Ultimately, the designers delivered a space which was very much in line with what the client had desired. But reaching that point of truly understanding the firm’s needs was a very collaborative and engaging design process with the client.

“Through a series of test fitting and layout plans and exploring precedent space typology images highlighting experiences and emotions, materiality, furniture and graphics, we were able to capture the vision the team had for their space and contextualize these ideas to the design with Austin’s locale,” Murillo recalled.

As the design progressed through schematic and design development, the team utilized digital 3D visuals such as black and white views to understand space and interior massing. In addition, realistic renderings were shared with the lawyers and stakeholders to help them better understand the functionality and aesthetics of the different spaces. This process was enhanced with material samples and finishes to best strike the Austin vernacular and hospitality look the client was after.

“We looked at different wood tones, stone surfaces and textural metals to bring the ‘Eclectic Harmony’ design concept to life as a hospitable experience focused on local vibes with sophisticated and unexpected moments,” she explained.

The final product and material selections were also guided by user-centered, sustainable design principles. This included only specifying materials from P&W’s “Precautionary List,” to ensure that they were free of substances of concern for end users.

Thermal comfort is ensured with the incorporation of thermal zoning and controls. Optimized daylighting, fully dimmable lighting and low-flow faucets complement the eco-friendly design.

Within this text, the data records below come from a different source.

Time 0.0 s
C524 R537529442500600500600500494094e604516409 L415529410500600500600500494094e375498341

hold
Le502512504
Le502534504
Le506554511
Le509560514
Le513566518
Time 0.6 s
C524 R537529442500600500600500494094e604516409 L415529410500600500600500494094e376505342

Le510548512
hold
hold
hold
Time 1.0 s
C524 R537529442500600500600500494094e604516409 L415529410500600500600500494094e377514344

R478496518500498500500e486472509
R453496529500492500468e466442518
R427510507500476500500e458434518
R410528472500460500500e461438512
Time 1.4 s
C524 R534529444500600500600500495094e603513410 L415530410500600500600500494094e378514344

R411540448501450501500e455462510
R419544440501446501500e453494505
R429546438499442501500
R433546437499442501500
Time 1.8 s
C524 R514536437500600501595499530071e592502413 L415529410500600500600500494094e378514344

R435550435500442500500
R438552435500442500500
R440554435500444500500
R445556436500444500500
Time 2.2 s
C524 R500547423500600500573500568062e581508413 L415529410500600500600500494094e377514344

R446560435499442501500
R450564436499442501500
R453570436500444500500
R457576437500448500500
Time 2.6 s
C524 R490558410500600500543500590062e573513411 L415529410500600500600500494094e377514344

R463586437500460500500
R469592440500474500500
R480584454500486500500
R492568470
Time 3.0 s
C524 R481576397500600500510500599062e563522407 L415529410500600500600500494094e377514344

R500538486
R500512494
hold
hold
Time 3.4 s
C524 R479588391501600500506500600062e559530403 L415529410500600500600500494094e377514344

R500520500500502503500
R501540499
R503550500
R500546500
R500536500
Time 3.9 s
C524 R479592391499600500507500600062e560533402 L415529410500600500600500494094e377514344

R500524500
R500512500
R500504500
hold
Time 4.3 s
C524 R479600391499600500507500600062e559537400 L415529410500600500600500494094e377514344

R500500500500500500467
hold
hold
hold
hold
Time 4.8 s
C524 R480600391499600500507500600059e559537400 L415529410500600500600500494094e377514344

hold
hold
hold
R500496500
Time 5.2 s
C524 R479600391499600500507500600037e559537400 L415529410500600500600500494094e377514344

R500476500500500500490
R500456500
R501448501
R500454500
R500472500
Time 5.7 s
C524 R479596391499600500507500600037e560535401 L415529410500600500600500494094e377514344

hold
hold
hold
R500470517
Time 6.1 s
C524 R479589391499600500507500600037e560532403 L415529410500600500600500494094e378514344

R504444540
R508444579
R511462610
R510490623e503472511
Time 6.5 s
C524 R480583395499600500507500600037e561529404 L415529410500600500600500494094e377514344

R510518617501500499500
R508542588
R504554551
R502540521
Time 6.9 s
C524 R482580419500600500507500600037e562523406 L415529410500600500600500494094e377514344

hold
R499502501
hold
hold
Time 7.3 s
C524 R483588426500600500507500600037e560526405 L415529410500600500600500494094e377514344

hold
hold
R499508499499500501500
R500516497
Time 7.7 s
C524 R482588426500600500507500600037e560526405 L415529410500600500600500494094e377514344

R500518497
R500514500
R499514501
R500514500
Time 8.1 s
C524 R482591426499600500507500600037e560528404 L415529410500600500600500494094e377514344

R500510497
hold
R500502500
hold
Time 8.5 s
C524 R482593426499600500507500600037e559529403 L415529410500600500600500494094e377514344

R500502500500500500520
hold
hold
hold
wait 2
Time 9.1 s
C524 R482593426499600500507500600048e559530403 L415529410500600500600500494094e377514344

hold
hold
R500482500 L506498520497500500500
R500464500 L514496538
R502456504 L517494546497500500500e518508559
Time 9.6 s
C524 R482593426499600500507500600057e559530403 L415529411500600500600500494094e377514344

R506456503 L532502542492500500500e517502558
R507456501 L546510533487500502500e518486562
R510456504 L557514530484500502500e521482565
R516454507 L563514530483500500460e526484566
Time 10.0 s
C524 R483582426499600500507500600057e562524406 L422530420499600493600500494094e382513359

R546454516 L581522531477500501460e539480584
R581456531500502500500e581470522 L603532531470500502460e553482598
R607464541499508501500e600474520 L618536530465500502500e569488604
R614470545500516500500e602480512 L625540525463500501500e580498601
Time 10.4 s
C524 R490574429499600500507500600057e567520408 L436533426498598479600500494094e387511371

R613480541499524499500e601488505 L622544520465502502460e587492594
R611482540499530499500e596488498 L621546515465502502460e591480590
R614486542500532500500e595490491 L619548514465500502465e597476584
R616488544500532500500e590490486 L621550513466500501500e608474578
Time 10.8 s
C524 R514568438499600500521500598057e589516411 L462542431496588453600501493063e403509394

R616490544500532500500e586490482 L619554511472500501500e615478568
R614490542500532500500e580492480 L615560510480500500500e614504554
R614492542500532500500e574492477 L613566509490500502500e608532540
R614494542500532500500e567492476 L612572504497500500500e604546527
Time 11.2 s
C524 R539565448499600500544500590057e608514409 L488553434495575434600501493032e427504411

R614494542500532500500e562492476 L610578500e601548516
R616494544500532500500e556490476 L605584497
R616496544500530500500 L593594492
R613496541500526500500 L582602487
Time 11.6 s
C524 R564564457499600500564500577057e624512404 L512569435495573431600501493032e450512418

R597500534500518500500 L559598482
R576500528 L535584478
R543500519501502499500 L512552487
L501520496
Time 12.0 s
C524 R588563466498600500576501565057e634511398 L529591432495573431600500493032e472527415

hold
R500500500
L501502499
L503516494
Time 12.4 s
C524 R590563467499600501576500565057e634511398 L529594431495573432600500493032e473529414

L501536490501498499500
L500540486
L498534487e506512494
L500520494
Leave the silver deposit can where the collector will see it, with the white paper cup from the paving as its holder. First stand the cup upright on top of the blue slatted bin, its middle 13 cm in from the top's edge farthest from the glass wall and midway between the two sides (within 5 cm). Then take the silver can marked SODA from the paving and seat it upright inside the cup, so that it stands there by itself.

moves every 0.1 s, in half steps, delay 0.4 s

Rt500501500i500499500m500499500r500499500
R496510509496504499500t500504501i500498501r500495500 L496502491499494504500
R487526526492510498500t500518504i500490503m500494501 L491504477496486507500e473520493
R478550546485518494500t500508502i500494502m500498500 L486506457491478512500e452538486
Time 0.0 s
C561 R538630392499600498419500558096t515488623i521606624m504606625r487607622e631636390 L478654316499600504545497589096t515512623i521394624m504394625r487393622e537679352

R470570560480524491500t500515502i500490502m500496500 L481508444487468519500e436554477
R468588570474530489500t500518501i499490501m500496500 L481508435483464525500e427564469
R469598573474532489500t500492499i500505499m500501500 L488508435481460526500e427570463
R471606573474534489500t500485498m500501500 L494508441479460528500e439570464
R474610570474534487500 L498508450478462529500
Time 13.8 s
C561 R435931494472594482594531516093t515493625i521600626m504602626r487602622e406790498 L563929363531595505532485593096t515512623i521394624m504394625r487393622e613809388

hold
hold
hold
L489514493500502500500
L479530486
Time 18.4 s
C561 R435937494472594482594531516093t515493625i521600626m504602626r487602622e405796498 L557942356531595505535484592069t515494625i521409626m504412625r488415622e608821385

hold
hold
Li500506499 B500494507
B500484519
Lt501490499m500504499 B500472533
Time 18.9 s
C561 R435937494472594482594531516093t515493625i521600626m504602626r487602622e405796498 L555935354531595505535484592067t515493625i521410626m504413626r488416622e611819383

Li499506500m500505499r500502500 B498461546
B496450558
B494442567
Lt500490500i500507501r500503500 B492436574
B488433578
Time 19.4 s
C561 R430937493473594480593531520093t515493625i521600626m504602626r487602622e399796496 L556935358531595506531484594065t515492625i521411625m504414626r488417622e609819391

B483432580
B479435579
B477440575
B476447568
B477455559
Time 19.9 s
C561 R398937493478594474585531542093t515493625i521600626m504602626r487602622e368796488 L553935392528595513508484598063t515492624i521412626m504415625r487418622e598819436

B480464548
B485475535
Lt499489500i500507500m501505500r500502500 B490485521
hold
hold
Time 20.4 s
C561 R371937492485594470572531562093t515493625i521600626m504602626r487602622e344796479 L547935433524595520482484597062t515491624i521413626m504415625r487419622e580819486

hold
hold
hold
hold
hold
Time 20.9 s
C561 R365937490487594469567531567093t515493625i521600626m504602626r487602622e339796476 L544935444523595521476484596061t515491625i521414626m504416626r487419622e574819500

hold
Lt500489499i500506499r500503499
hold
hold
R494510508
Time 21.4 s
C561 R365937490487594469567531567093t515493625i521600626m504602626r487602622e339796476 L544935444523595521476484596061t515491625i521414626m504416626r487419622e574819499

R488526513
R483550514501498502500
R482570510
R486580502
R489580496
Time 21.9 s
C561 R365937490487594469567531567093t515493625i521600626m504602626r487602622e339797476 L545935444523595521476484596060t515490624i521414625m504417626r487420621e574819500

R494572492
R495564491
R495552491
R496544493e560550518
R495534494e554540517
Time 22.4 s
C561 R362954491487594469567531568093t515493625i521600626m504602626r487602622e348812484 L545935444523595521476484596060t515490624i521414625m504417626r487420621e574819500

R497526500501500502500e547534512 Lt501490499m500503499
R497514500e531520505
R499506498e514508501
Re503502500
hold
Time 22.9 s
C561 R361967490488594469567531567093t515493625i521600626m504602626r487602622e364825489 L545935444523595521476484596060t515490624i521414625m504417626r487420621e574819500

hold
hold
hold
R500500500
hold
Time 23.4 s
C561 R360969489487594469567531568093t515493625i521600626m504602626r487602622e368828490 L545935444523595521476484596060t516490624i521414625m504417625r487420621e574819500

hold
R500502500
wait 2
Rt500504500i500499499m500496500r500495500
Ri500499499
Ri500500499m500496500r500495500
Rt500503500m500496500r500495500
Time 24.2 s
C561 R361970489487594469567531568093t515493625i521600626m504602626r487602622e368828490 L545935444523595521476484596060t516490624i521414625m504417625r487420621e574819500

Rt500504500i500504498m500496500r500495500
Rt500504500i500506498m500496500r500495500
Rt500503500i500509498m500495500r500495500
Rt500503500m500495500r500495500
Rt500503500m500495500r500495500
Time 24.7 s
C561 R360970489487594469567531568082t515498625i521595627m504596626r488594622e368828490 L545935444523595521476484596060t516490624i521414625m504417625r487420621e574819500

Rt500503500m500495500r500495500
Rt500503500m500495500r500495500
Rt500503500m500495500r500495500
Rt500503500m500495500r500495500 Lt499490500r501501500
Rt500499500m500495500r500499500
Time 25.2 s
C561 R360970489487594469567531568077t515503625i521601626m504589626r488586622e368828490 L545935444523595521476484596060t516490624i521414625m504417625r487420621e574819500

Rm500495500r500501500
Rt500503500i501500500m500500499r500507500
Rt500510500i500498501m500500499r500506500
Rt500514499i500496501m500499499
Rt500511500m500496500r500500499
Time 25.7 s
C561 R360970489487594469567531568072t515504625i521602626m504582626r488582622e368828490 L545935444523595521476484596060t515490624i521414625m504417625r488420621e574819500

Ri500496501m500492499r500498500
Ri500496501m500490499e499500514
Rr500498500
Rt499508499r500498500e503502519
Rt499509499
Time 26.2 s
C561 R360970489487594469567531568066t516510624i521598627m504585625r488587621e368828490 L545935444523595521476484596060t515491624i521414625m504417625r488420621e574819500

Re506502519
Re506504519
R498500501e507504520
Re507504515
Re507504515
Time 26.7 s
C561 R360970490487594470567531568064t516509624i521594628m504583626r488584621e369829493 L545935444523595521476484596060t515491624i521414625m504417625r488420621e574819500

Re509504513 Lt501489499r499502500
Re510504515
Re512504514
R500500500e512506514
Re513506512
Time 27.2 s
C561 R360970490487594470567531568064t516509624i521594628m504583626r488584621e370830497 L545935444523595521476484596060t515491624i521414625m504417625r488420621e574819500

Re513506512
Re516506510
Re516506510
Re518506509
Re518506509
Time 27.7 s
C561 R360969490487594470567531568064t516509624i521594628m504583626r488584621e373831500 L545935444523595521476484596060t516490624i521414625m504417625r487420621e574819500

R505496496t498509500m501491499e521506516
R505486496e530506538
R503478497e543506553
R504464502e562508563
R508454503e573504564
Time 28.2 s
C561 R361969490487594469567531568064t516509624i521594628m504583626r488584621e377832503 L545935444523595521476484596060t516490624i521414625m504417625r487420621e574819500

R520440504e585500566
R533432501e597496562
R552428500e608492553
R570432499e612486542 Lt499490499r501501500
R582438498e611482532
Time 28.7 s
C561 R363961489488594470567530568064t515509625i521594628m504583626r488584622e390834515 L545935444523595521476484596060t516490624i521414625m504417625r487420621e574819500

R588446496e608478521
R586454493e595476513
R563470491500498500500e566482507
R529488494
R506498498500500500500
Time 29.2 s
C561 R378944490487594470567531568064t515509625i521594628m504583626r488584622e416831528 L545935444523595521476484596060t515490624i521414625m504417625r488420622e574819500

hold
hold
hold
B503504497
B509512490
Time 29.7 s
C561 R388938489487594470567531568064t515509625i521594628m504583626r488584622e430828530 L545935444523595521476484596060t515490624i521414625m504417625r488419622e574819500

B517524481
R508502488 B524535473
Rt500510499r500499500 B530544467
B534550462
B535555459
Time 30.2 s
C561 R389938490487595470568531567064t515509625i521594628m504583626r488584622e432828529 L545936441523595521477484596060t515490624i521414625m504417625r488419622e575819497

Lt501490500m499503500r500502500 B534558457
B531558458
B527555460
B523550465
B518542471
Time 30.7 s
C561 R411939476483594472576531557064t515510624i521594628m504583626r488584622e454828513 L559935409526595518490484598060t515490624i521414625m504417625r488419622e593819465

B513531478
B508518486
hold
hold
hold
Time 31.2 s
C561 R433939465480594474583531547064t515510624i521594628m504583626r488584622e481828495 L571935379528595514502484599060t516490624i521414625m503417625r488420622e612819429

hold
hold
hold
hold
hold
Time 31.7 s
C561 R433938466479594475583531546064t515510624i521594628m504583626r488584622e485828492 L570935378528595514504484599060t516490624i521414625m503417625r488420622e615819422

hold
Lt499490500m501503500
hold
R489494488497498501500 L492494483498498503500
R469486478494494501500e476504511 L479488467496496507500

Acoustics were another client priority, particularly for the conferencing, breakroom and reception areas. Together with the acoustic consultant, the team selected “wood like” PET acoustic ceilings, and smooth and light-colored acoustic ceiling tiles to resemble a drywall ceiling application.

In private office areas and conference rooms, all partitions were extended to deck to minimize sound transfer through the spaces, and acoustics were enhanced by soft surfaces like acoustic ceiling tiles, carpet, furnishings and drapery, according to Murillo. To ensure high STC ratings of 35 and 45, office and conference areas had demountable glass fronts. Other acoustical design strategies include sound boots on return air devices, and a white noise system to reduce sound carry between spaces.

Content in their new offices, employees and clients are enjoying the upscale, dynamic spaces embracing regional Austin materials, culture and history.

About the Author

Barbara Horwitz-Bennett | Contributing Editor

Barbara Horwitz-Bennett has been covering the AEC industry for the past 25 years. She writes for a number of industry magazines and works with AEC firms and product manufacturers on content writing projects.